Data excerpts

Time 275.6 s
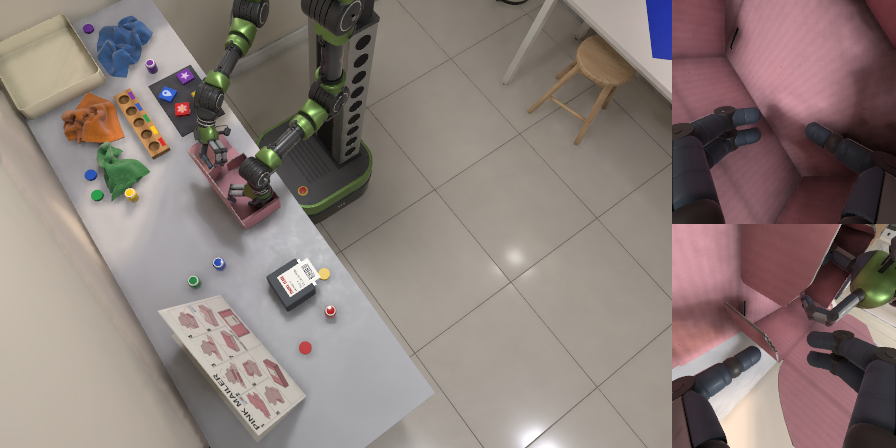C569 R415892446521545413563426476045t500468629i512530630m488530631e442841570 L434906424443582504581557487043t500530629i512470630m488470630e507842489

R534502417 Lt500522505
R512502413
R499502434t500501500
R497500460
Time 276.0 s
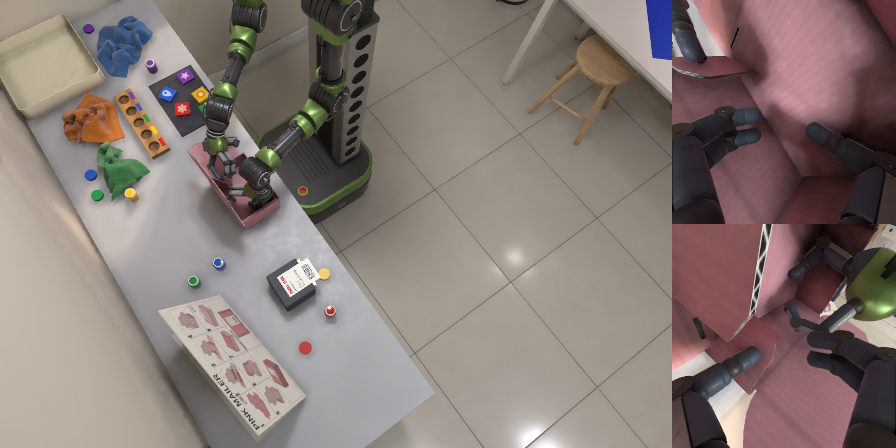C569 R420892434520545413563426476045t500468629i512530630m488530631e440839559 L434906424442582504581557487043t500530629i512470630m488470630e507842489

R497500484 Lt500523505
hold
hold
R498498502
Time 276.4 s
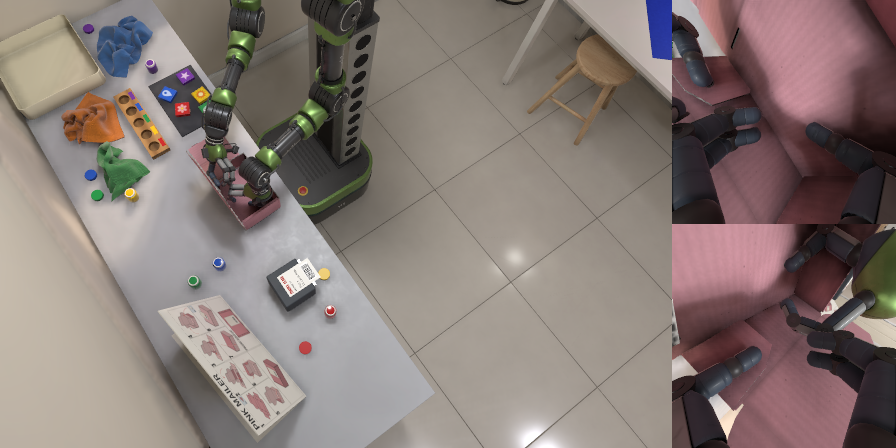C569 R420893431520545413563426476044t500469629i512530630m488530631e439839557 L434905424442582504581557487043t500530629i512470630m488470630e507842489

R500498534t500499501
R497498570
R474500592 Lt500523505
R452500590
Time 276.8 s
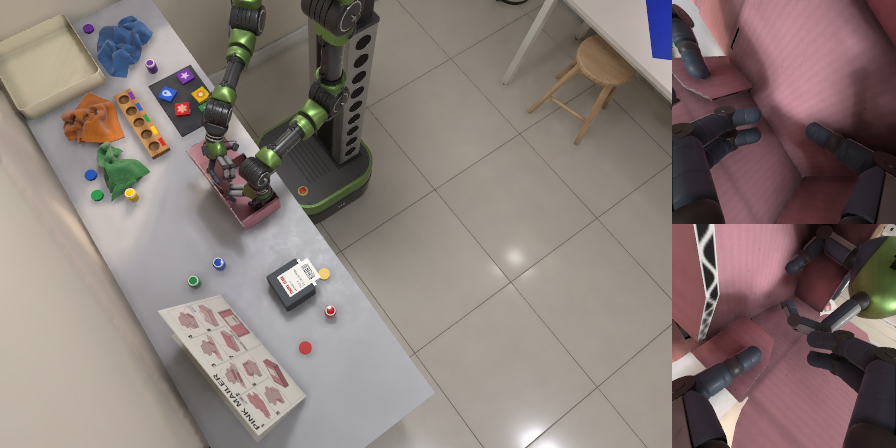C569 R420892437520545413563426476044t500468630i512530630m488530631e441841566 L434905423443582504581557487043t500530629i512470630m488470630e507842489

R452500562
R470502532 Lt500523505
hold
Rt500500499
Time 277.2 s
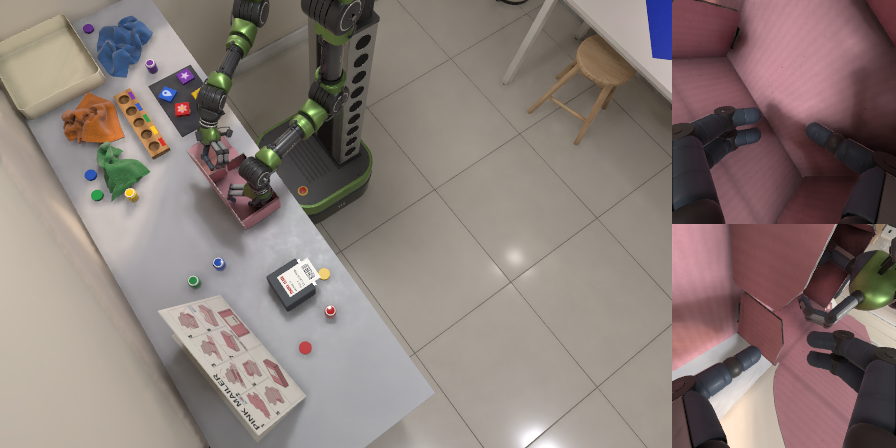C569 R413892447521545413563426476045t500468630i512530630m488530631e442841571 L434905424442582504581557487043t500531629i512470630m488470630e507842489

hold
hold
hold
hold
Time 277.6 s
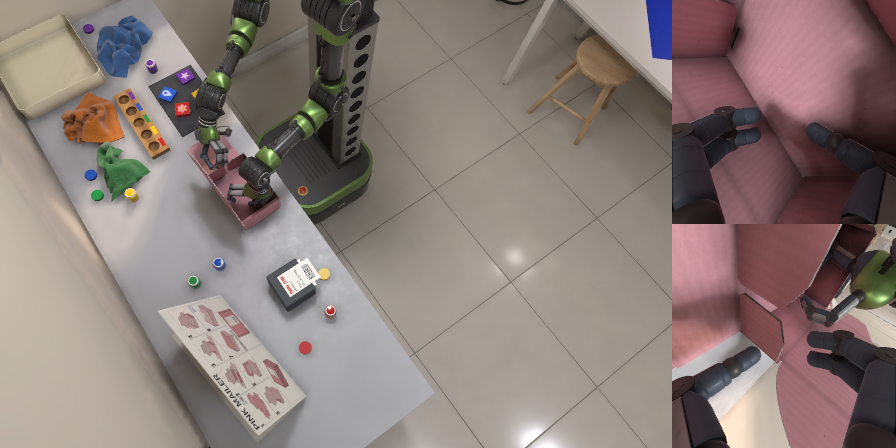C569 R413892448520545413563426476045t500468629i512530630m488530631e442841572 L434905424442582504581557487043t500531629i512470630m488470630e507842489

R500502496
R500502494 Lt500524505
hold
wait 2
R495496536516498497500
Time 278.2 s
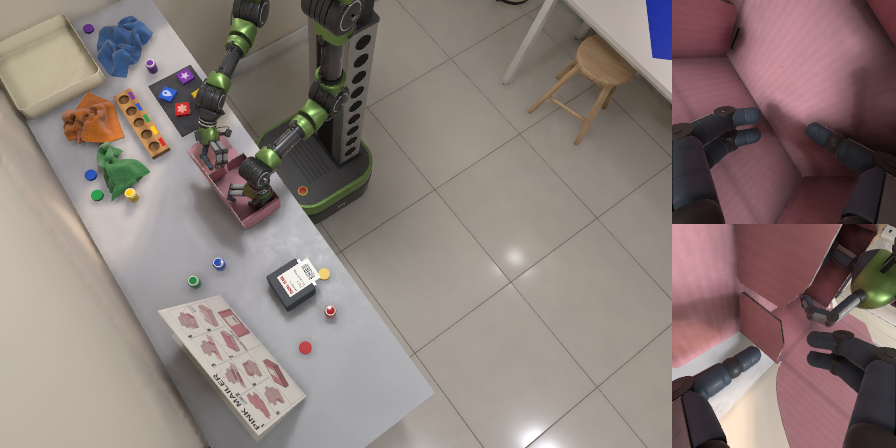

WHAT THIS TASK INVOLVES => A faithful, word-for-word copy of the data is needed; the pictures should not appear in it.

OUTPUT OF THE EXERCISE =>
Time 275.6 s
C569 R415892446521545413563426476045t500468629i512530630m488530631e442841570 L434906424443582504581557487043t500530629i512470630m488470630e507842489

R534502417 Lt500522505
R512502413
R499502434t500501500
R497500460
Time 276.0 s
C569 R420892434520545413563426476045t500468629i512530630m488530631e440839559 L434906424442582504581557487043t500530629i512470630m488470630e507842489

R497500484 Lt500523505
hold
hold
R498498502
Time 276.4 s
C569 R420893431520545413563426476044t500469629i512530630m488530631e439839557 L434905424442582504581557487043t500530629i512470630m488470630e507842489

R500498534t500499501
R497498570
R474500592 Lt500523505
R452500590
Time 276.8 s
C569 R420892437520545413563426476044t500468630i512530630m488530631e441841566 L434905423443582504581557487043t500530629i512470630m488470630e507842489

R452500562
R470502532 Lt500523505
hold
Rt500500499
Time 277.2 s
C569 R413892447521545413563426476045t500468630i512530630m488530631e442841571 L434905424442582504581557487043t500531629i512470630m488470630e507842489

hold
hold
hold
hold
Time 277.6 s
C569 R413892448520545413563426476045t500468629i512530630m488530631e442841572 L434905424442582504581557487043t500531629i512470630m488470630e507842489

R500502496
R500502494 Lt500524505
hold
wait 2
R495496536516498497500
Time 278.2 s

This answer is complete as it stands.